Cell trajectories were delineated through pseudotime ordering analysis

Monocle 2 (version 2.22.0) was used to perform the pseudotime analysis [18]. By estimating the size factor of trajectory inference, the raw count data of CCT precursor cells and CCT cells was normalized for pseudotime analysis. A pseudo-temporal trajectory [19] was constructed using genes that are highly discrete and expressed (discrete estimate ≥ 1, average expression ≥ 0.1). A default set of parameters was applied to DDRTree algorithm 1. To delve deeper into these branching events, Branch Expression Analysis Modeling implemented in Monocle 2 was utilized, aiding in the identification of all significantly branch-dependent gene expressions [18]. Monocle 2 was employed to visualize the branch-dependent expression pattern as a heatmap.
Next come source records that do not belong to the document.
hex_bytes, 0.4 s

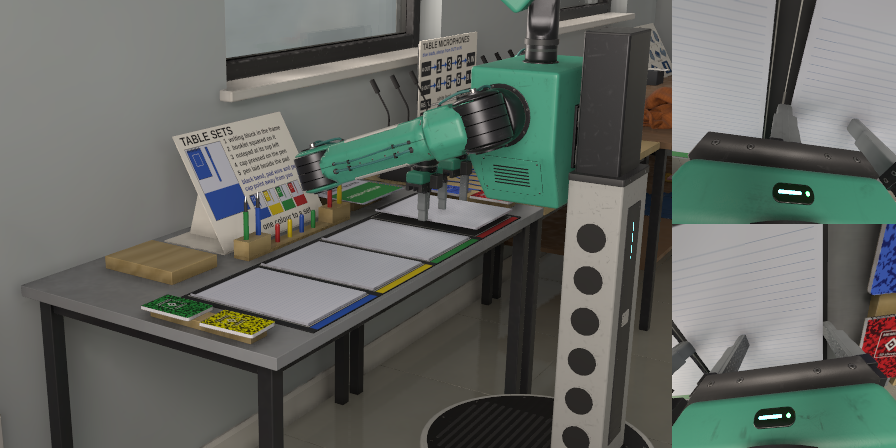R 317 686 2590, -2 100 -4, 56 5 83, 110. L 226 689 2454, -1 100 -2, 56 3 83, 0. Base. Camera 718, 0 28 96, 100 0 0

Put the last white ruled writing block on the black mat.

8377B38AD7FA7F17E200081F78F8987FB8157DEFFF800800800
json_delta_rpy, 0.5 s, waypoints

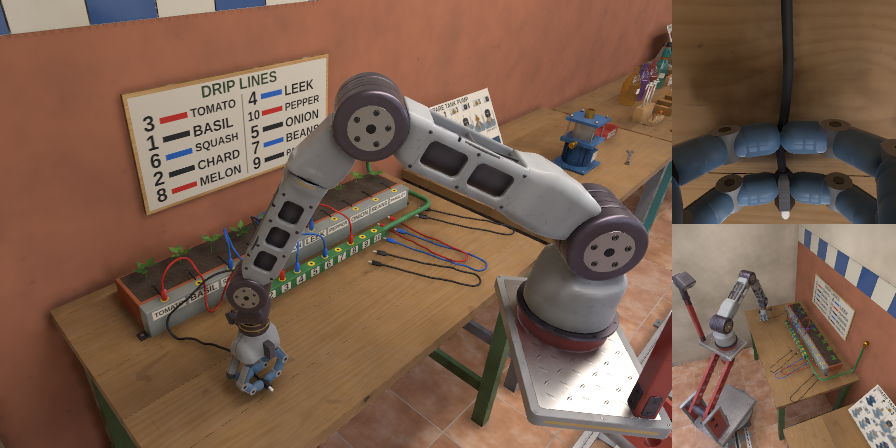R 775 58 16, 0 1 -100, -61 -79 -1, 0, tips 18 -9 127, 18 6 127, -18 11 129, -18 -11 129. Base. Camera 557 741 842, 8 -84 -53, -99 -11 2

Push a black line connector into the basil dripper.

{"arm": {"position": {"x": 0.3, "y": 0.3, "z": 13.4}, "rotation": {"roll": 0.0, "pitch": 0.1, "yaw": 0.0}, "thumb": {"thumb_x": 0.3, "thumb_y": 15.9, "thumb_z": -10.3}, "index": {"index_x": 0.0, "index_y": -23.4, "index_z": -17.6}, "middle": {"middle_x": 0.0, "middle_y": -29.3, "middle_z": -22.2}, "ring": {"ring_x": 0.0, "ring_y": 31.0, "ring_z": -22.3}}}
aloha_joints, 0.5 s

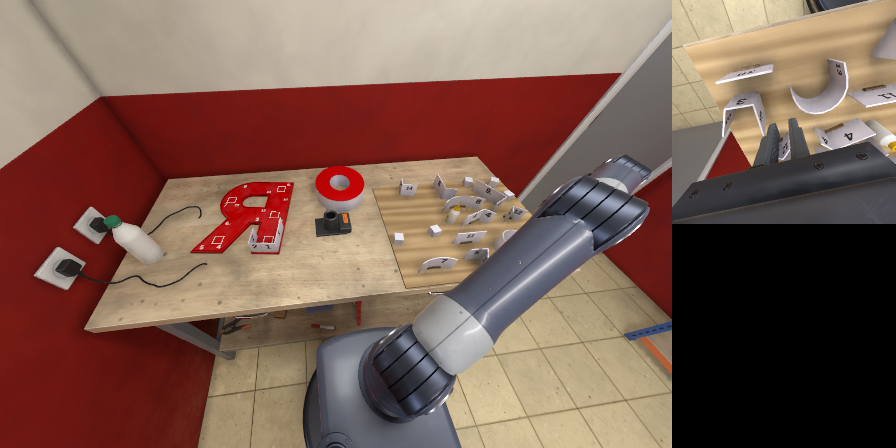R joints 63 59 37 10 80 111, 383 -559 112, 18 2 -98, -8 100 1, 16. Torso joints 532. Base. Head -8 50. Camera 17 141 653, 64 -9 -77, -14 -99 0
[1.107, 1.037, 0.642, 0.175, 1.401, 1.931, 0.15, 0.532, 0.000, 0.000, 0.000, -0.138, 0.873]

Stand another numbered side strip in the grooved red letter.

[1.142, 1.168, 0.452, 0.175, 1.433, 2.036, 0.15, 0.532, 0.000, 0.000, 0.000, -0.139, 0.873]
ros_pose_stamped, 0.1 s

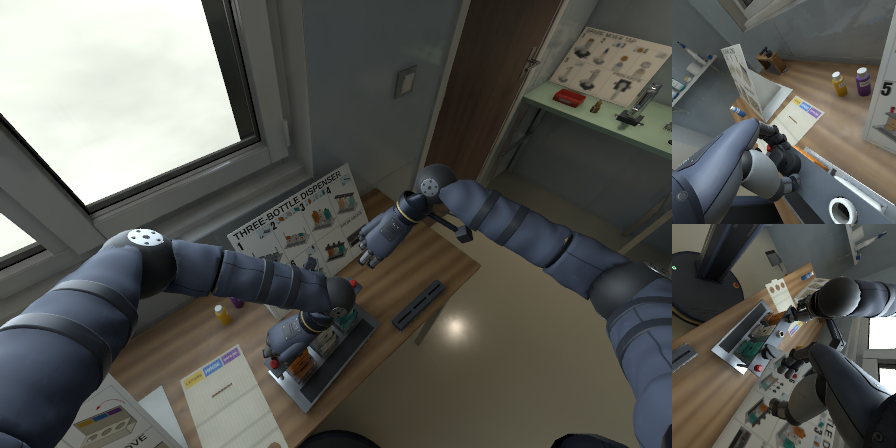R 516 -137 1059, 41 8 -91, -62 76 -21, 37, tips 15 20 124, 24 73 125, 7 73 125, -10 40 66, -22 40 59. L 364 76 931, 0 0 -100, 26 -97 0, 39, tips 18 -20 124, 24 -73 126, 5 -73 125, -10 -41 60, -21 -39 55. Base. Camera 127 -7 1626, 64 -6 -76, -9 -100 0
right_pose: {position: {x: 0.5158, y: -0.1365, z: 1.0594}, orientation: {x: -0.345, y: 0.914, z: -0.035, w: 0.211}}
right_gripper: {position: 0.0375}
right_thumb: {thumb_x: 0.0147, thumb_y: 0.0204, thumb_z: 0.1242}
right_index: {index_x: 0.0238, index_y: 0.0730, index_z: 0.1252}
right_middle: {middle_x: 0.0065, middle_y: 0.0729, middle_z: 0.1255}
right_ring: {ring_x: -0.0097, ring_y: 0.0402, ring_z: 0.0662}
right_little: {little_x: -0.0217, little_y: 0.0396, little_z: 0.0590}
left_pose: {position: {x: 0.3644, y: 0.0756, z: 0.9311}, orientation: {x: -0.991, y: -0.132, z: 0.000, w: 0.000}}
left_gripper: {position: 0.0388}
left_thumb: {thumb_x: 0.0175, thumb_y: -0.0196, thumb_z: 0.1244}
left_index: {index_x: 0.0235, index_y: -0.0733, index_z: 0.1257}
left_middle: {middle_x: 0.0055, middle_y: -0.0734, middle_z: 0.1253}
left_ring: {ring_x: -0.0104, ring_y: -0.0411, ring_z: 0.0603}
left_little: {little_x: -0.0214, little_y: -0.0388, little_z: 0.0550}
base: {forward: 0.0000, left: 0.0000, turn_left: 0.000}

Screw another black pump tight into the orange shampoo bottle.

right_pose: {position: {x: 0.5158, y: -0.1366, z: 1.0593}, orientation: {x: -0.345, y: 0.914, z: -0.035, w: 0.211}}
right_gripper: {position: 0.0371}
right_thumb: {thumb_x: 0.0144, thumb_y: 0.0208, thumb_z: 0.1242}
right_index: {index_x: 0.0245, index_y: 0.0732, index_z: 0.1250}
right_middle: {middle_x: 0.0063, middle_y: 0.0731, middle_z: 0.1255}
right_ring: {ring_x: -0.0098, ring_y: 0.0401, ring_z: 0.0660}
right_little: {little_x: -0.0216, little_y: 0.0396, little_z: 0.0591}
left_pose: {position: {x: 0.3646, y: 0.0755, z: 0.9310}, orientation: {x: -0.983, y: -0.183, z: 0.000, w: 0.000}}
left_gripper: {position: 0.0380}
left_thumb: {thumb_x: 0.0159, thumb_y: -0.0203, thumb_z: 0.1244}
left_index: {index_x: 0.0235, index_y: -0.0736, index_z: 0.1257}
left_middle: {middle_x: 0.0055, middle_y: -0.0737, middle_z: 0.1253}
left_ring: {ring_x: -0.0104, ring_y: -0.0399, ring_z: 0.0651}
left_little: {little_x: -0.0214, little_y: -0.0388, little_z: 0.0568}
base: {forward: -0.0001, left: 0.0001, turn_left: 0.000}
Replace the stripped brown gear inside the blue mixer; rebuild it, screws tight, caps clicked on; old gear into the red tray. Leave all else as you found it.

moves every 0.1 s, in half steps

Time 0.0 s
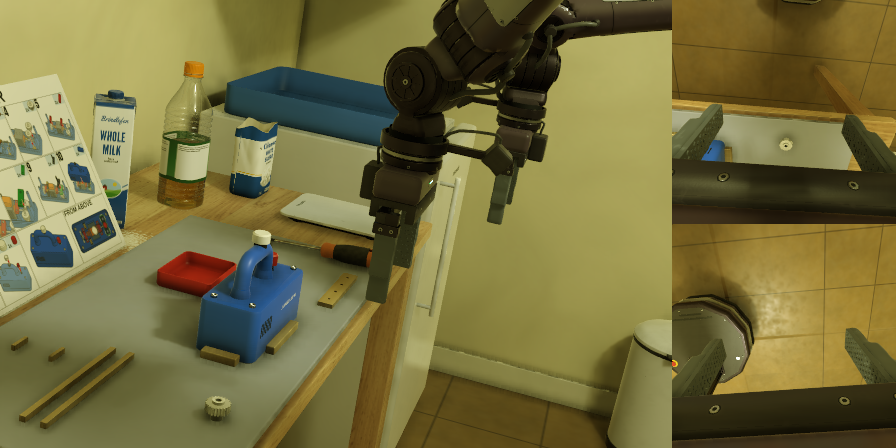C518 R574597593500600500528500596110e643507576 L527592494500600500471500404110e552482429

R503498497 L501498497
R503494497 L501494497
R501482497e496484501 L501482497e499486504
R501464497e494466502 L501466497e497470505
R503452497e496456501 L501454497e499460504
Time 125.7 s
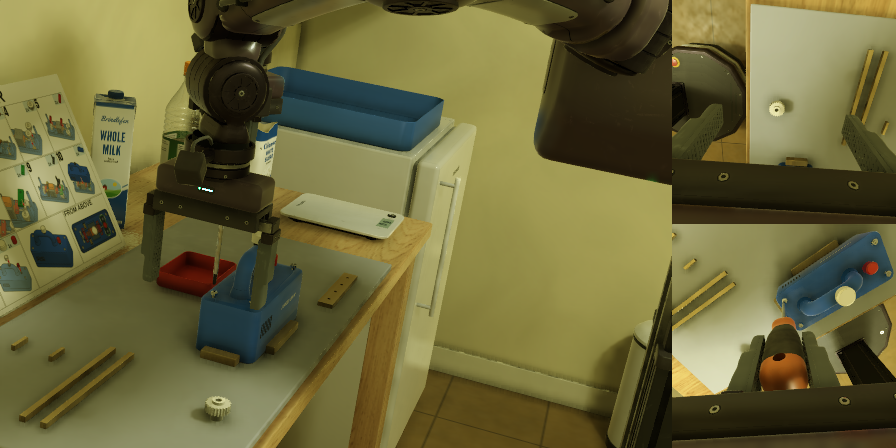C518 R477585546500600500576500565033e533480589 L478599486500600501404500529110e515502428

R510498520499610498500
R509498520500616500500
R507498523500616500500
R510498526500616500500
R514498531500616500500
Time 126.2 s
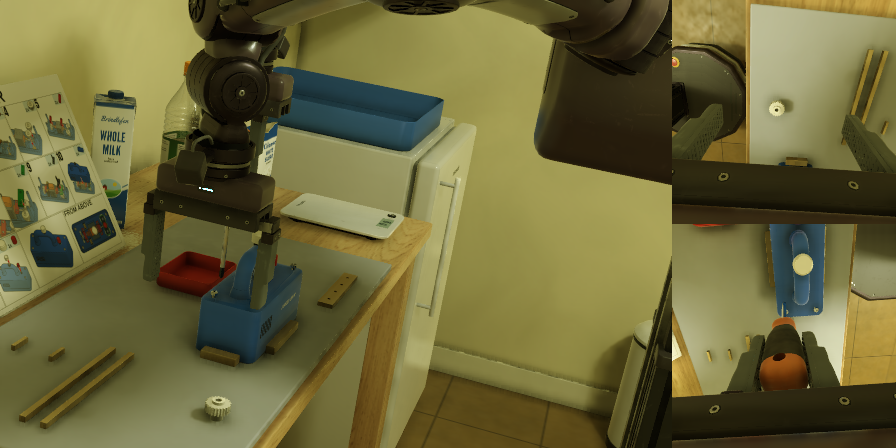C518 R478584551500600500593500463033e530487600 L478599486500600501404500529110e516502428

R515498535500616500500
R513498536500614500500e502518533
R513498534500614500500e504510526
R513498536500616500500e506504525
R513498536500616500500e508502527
Cell-to-cell communication analysis and ligand-receptor expression

According to the “CellChat” (version 1.1.3) R software package, CellChat objects were generated based on UMI counts matrices for each group (neoadjuvant therapy and newly diagnosed group) (http://www.github.com/sqjin/CellChat)(20) [20]. In this study, cell-to-cell communication was analyzed utilizing the default parameters of the “CellChatDB.human” ligand-receptor interaction database. In order to compare the interaction counts and strengths between groups, CellChat objects from each group were merged using the “mergeCellChat” function. NetVisual_diffInteraction was used to visualize differences in interaction quantity or intensity between different types of cells within groups. Lastly, we visualized intergroup signaling gene expression by using “netVisual_bubble” and “netVisual_aggregate”.

Analysis of GO and KEGG pathway enrichment

The Gene Ontology (GO) and Kyoto Encyclopedia of Genes and Genomes (KEGG) enrichment analysis of differentially expressed genes in GBM was conducted using ClusterProfiler [21].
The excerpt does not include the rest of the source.